Live Review: Nine Inch Nails and David Bowie

by Mitch Goldman

Lakewood Ampitheatre, Atlanta GA 10/9/95

What may have seemed like an odd billing for a one-off, six-week US tour is perhaps the most inspired pairing of trans-generational rock artists you're likely to come across in post-punk America. David Bowie, musical chameleon, ground-breaker, trendsetter, foundation-builder for pre- and post-industrial music; and Trent Reznor, alienated teen America's heartthrob and keeper of the "industrial" music flame, hitting the road for an "alone and together" show that galvanizes (and alienates) two (or three) generations of fans, telescopes influences and the influenced in one lengthy set, and generally sets critics to head-scratching while the rest of us just ... enjoy. Bowie shows he's as hip as he wants to be, Trent shows he can focus on music and playing, and both artists show us all how close to each other they can and do move, both onstage and on record.

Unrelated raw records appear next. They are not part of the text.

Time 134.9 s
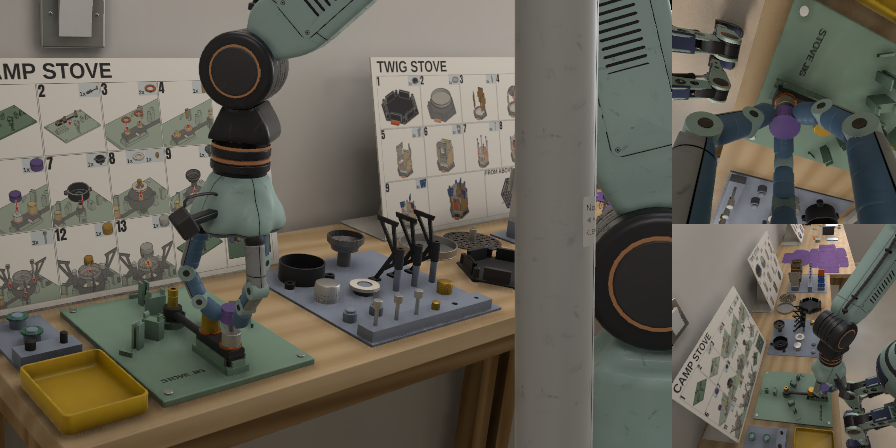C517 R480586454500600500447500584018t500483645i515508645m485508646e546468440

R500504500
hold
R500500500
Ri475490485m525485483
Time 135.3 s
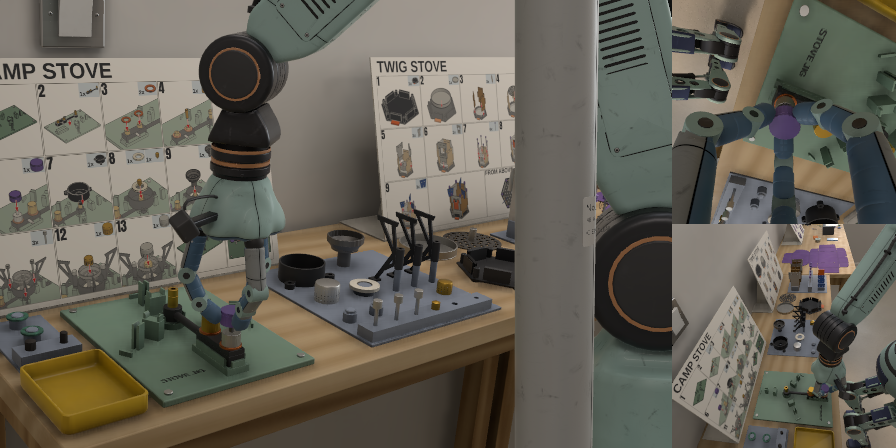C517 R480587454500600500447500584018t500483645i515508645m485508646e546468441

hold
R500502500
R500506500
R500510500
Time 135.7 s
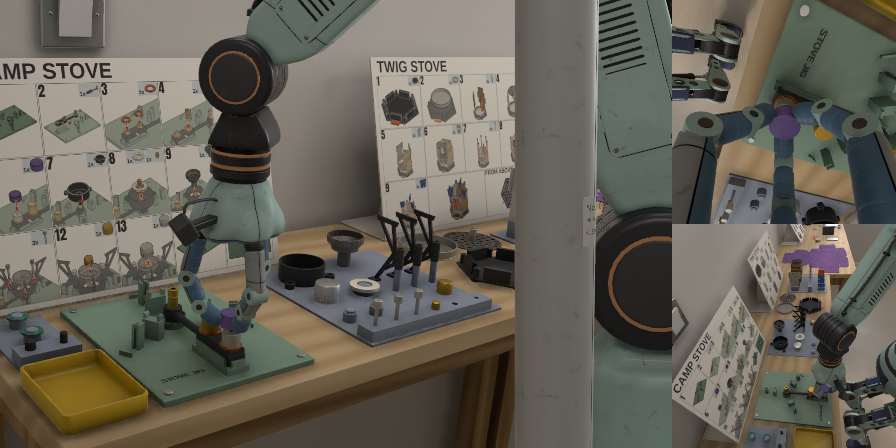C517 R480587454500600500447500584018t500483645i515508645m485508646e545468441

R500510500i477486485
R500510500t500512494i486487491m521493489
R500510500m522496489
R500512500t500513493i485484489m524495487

Nine Inch Nails fans were certainly surprised to hear that the more-popular Trent would take an "opening" slot on this tour; Trent's third release, The Downward Spiral, is one of the most popular and influential records to come out of the industrial/alternative movement. It's also a flat-out great record, in which Trent exorcises demons, confronts pain and anger, rocks out hard and introspects harder. "Hurt," the closing ballad, may be the most nakedly confessional song to ever hit the top 40 ... when Trent sings "you can have it all/my empire of dirt," every kid who's ever felt worthless knows there's someone in the spotlight who's felt, and still feels, their pain. Rock music can have no better catharsis.

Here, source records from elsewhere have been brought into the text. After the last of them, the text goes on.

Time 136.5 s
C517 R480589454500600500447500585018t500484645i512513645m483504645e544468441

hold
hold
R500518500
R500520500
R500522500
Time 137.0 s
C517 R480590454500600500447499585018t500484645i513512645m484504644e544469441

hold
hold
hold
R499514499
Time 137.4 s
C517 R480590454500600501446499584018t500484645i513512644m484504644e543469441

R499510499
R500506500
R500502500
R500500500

After two full triumphant tours in the wake of Spiral, Trent certainly didn't need the exposure of opening for his one-time idol David Bowie, who's trilogy of records made in Berlin with Brian Eno enormously influenced the industrial/ambient movement of which Trent is the leading figure. But Bowie could use the exposure ... after abandoning his legacy of hits on the Sound and Vision tour in 1990, Bowie concentrated on his hard rock outfit Tin Machine. When little public interest surfaced, Bowie went back to solo work ... but his overly produced Black Tie White Noise album (1993) went nowhere fast, and his criminally underrated Buddha of Suburbia (also 93) wasn't even released in the states. So his well publicized new recording with Eno, his first work with the maestro since Lodger in 1979, garnered a lot of speculation about where Bowie was headed (or headed back to).

Predictably, the concept LP Outside has more than a little "modern" industrial sound to it, but Bowie's borrowing of recent influences is more like cashing in an old debt ... he started a lot of this generation's artists in this direction twenty years ago, so if he comes back to this music, well, he's entitled to it. And while the futuristic murder-mystery concept of Outside is gibberish to my brain, the 74-plus minutes of music is his most stunning since 1980's Scary Monsters ... from the industrial dance throb of "The Heart's Filthy Lesson" to the pulsating "We Prick You" to the traditioanl jazz stylings of "A Small Plot Of Land," Bowie, Eno, and company cover a lot of ground that always seems to lead back to Bowie. Some of this stuff sounds like other music you might have heard ... but all of it sounds like Bowie, and that's always been his charm. No matter what guise he wears, we always know that David lurks beneath, winking at us, saying "hey, you know it's me ... isn't this a cool disguise?" Yes, it is, David....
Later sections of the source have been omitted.